Since 2004, at least three other hotels have been upgraded: the Holiday Inn was remade into a Crowne Plaza with a conference center and 24,000 square feet of meeting space for $20 million; Valley Forge Suites, formerly a Wyndham, is undergoing a $14 million renovation to become an Embassy Suites; and the Fairfield Inn of King of Prussia (a Marriott product) is being redone and will reopen in September with 80 renovated rooms and public space area.
Rick Odorisio, chief operating officer of Valley Forge Hotel Management Co. L.L.C., which operates all three renovated properties, said he started looking at the economic indicators in 2002.
"We looked at three-year and five-year forecasts, and they were all robust," he said. His company had to make a decision: Either sell the tired, run down Holiday Inn in Valley Forge that was built in 1964, or reinvest in it big time to be competitive.
"We were losing market share, and to be competitive, we made a major commitment to refurbish it to take advantage of a turning-around economy and the travel industry. It was the perfect timing."
The Holiday Inn closed in March 2003, and reopened as a 225-room Crowne Plaza on Sept. 28, 2004.
For Dolce International, which has 26 properties worldwide -- 20 in North America and six in Europe -- Dolce Valley Forge will enable it to expand its niche, which is providing convention and meeting space. The company generated revenue of more than $350 milion last year, and it is expecting to top $380 million this year.
"Valley Forge-King of Prussia is a hot area," Dolce said of his company's plans for the hotel on 301 DeKalb Pike, also known as the Route 202 corridor. The Dolce Valley Forge is his company's first Pennsylvania property.
Paul Decker, president of Valley Forge Convention and Visitors Bureau, said the 13 Valley Forge and King of Prussia properties provide 2,176 hotel rooms and generate about $62.1 million in revenue for rooms sold last year.
Five years ago, they generated $48.2 million in revenue, Decker said.

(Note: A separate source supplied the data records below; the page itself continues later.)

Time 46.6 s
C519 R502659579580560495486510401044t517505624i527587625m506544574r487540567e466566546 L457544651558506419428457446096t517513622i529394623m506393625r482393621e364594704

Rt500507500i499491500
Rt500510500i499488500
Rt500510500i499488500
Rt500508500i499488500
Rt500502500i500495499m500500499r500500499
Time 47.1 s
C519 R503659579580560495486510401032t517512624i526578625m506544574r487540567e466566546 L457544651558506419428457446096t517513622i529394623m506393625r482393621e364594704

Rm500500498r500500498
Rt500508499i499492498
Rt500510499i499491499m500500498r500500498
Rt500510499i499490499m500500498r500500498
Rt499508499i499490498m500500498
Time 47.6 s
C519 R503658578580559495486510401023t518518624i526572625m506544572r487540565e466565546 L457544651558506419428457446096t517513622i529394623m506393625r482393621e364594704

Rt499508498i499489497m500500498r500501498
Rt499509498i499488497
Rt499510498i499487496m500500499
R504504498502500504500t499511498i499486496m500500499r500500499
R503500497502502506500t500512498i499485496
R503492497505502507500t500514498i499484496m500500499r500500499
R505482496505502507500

According to a recent economic-impact report by Global Insight Inc. and D.K. Shifflet & Associates Ltd., the hospitality industry in Montgomery County generates $1.72 billion in annual spending by visitors, who include tourists, convention attendees and business travelers. It has created 25,500 jobs, $665.5 million in wages, and $168.4 million in state and local taxes.
Last year, the hotels in the western suburbs, which includes those along Route 202, had an approximate occupancy rate of 68 percent. The Valley Forge hotels were a little above that, according to Smith Travel Research Inc., which tracks the U.S. hospitality industry.

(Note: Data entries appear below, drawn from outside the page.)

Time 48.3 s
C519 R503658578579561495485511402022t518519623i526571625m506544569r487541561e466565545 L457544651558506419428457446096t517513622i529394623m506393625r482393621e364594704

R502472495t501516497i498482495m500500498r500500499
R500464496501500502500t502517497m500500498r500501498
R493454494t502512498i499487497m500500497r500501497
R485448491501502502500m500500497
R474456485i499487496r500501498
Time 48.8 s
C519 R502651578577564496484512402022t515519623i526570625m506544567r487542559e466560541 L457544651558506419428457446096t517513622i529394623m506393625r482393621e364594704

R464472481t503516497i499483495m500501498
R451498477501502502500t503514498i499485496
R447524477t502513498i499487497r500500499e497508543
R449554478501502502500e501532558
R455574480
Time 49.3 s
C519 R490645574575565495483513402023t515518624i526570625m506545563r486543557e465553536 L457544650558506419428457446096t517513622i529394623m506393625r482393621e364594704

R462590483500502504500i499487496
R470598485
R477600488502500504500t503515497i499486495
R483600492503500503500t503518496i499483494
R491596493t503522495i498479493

Dolce Valley Forge Hotel owner, Capital Hospitality Group L.L.C., of Herndon, Va., acquired the 36-year-old hotel last July from Martin Field, of Field Hotel Associates L.P., of King of Prussia, for an undisclosed amount.
"It's a terrific market . . . one of the strongest markets in Philadelphia," said Michael Moriarty, one of two managing partners of Capital Hospitality Group, which is providing the $17 million. "We saw the opportunity. We feel the area deserves it and will support it."
More development is on the way.
Grose, at the hotel association, said the planned American Revolution Center museum was proposing to add a conference center with a hotel that will be run by a nonprofit organization.
And construction has begun on the old Valley Forge Golf Course into the Village at Valley Forge, a mega-lifestyle center, that includes two new hotels, high-end retail, signature restaurants, entertainment, residential housing and office space on 125 acres.